Article Audio Player
pausedExperiments on creating an *audio markup* in text to speech
Notes
In this project, over a couple of trials far and wide, I tried to build an app to read articles aloud from the web.
The concept was not new, you could read pages from the browser - but quality and lack of background playing was annoying. Other apps did it well, like Reader or more recently ElevenReader from Eleven Labs.
However, this still sparked my interest as I follow closely the evolution of opensource TTS technology. I leveraged kokoro TTS to build multiple forms of the service - the latest version was a native expo app.

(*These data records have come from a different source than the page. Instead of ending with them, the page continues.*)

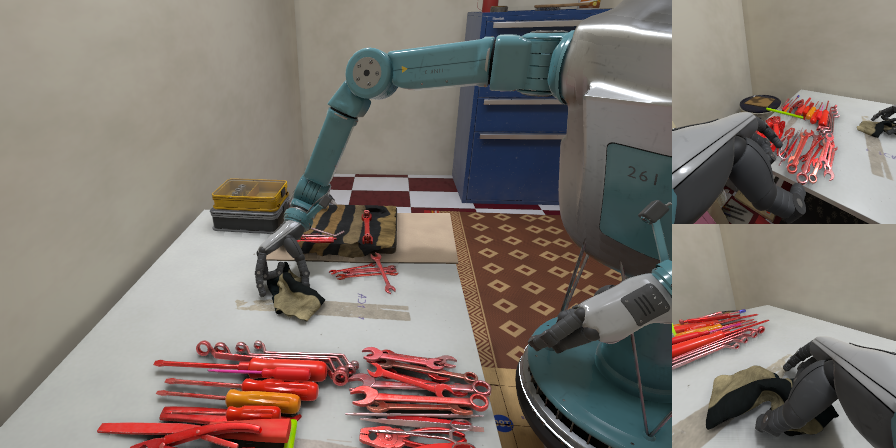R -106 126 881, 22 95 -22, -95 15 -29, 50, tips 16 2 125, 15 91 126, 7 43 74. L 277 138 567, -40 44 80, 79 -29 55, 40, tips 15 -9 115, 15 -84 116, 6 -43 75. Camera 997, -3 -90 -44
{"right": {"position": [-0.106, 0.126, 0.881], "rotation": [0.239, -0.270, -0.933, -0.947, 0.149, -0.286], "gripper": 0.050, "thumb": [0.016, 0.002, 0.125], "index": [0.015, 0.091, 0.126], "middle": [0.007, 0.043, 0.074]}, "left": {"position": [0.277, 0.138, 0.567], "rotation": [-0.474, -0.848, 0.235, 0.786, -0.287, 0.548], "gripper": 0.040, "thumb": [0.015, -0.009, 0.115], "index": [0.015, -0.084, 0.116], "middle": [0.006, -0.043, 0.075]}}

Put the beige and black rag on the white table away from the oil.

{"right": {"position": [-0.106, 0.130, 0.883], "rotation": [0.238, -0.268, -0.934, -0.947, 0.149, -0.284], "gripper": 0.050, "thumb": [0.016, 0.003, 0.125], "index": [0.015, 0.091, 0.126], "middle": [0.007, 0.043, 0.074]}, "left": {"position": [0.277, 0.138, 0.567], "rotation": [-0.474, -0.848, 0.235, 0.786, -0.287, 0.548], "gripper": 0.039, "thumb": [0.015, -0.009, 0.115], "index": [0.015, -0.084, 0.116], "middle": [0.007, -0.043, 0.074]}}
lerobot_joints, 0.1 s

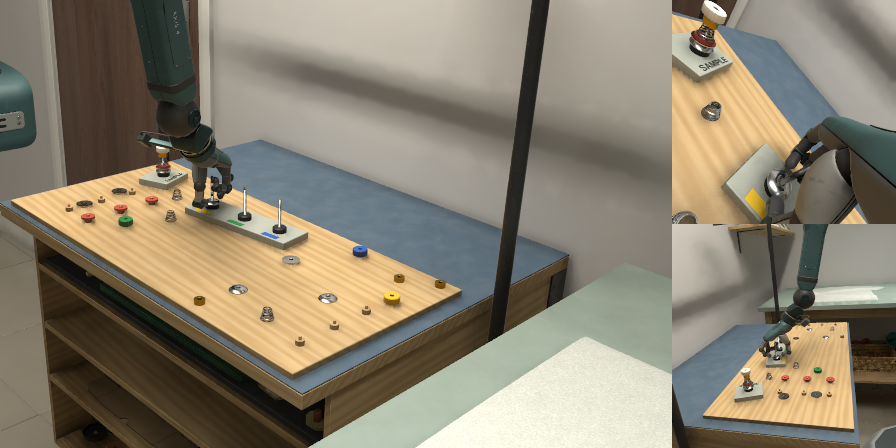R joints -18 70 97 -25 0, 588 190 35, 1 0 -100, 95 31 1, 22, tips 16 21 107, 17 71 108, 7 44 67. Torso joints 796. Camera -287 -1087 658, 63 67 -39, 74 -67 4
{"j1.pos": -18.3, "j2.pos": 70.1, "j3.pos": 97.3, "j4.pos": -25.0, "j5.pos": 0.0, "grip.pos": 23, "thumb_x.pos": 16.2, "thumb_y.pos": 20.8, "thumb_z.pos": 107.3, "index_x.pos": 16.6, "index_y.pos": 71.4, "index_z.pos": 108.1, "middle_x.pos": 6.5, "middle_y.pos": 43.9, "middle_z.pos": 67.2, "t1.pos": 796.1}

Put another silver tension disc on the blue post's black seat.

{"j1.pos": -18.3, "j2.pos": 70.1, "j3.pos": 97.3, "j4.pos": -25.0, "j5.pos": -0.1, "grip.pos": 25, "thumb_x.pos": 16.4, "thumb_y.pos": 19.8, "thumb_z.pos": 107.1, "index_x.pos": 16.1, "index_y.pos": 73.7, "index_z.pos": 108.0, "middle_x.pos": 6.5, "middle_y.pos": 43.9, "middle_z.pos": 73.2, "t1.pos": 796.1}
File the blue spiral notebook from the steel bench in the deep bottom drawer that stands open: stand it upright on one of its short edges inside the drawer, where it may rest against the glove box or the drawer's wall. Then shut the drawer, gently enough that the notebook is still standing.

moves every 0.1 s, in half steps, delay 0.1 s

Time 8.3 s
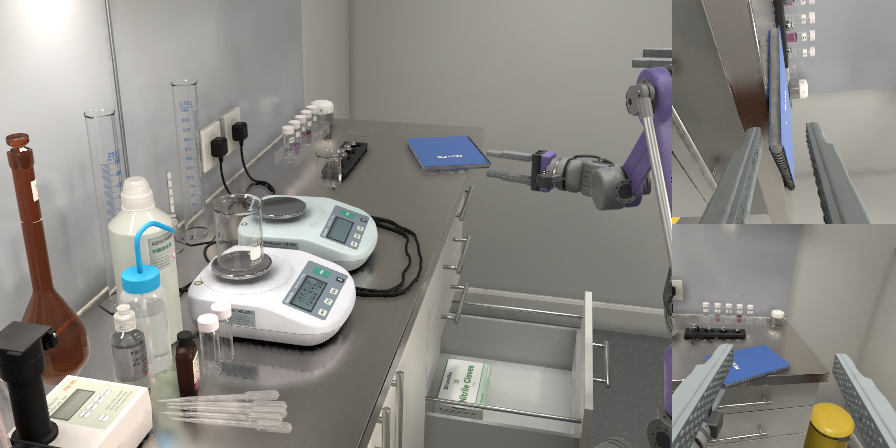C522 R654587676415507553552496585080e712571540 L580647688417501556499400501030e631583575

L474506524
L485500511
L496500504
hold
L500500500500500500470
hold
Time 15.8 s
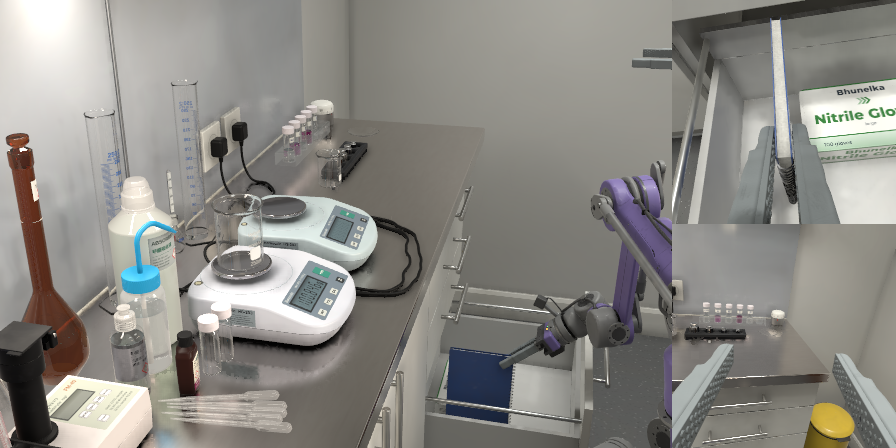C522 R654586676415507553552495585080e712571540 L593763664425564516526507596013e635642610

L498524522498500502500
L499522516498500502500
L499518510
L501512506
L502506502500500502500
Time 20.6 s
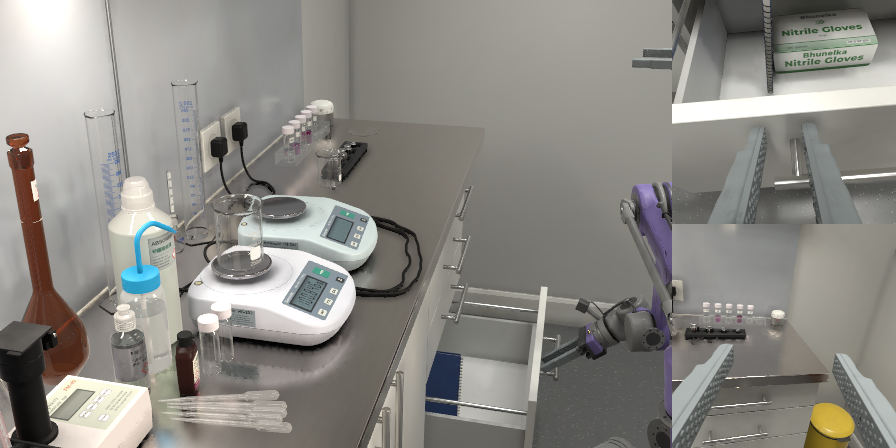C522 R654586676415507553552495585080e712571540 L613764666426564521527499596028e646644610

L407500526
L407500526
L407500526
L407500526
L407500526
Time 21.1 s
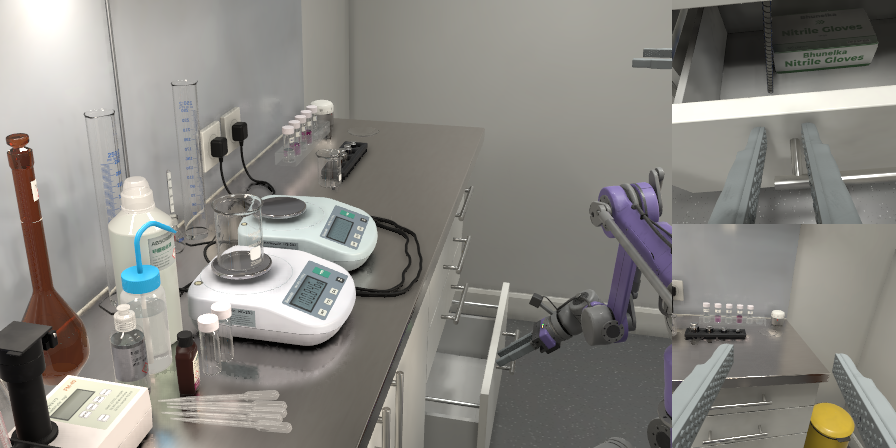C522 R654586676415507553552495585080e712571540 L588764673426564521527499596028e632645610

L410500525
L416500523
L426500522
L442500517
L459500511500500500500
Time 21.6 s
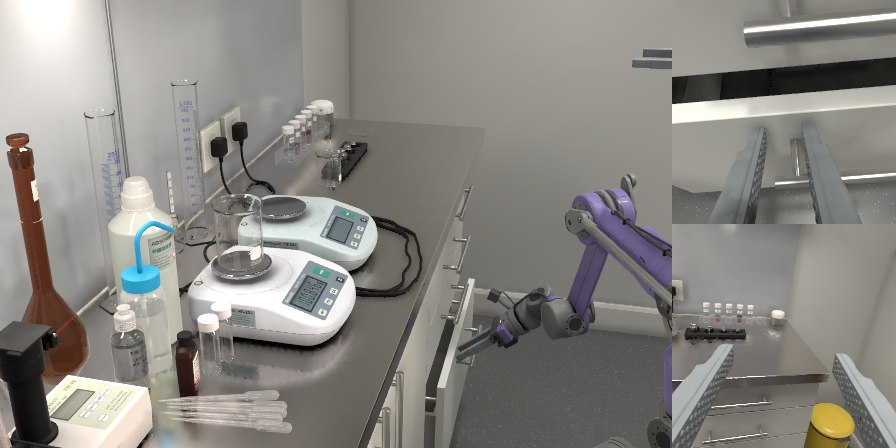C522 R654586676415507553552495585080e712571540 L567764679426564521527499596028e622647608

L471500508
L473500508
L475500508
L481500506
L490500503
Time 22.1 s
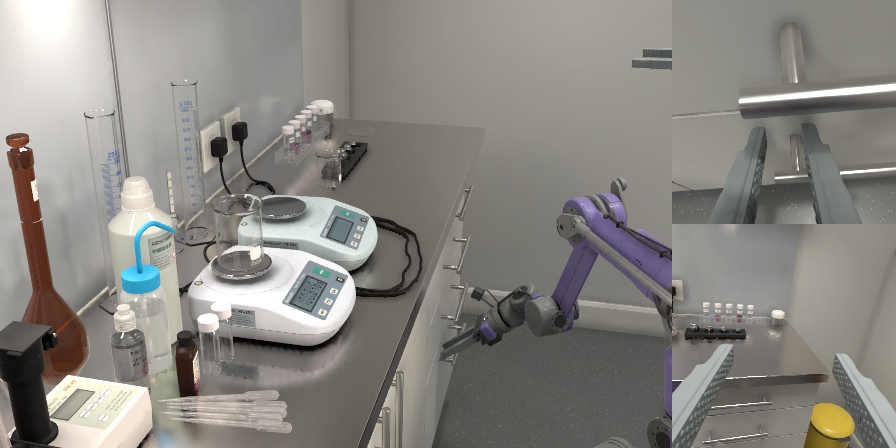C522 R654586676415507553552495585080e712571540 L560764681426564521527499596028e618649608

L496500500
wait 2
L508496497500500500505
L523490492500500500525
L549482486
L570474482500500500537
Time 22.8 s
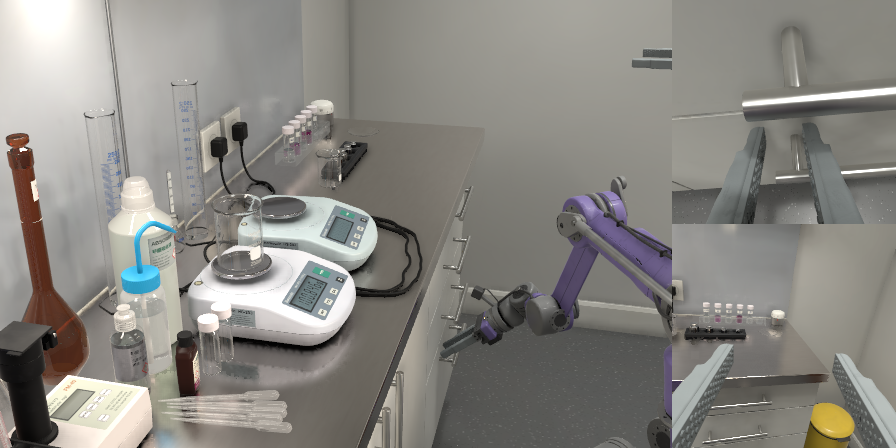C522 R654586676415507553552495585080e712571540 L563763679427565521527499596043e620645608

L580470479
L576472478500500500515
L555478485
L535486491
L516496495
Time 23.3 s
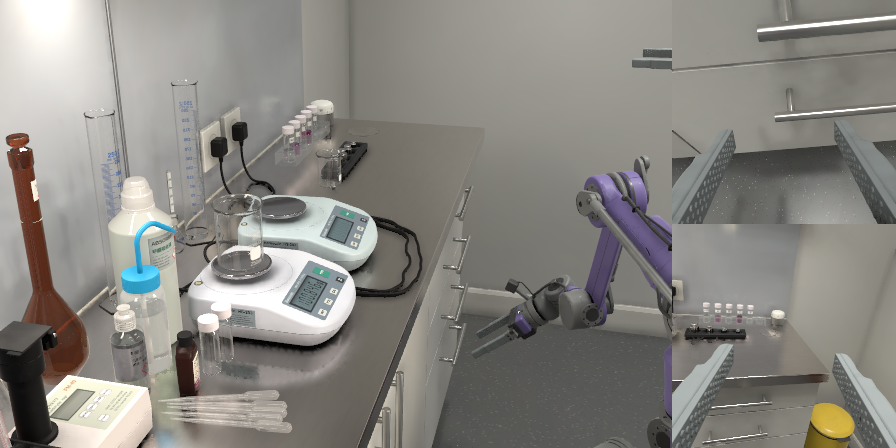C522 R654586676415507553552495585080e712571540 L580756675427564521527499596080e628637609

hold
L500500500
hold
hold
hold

But the interesting bit was experimenting around an audio markup. When we write structured text, we use formatting and positioning clues (markup) to add paratextual meaning alongside it. Titles, paragraphs, quote marks, bold and italic - all those impact the meaning of the words themselves, and our understanding of the content as a whole. However once read aloud, we lose this signal. The evolution I tried out was to use different voices, sounds, and pauses to carry on the meaning of the markup. Titles and quotes would be a female sounding voice, paragraphs were male. Links, stripped of their urls, would play a bell sound right after its label to alert listeners there was more to it. Paragraphs would have specific pauses, and smaller ones for lists. I even swapped similar but slightly different tone for bold or italic.
Advanced TTS will probably be able, one day, to carry all those nuances as a skilled public reader does naturally.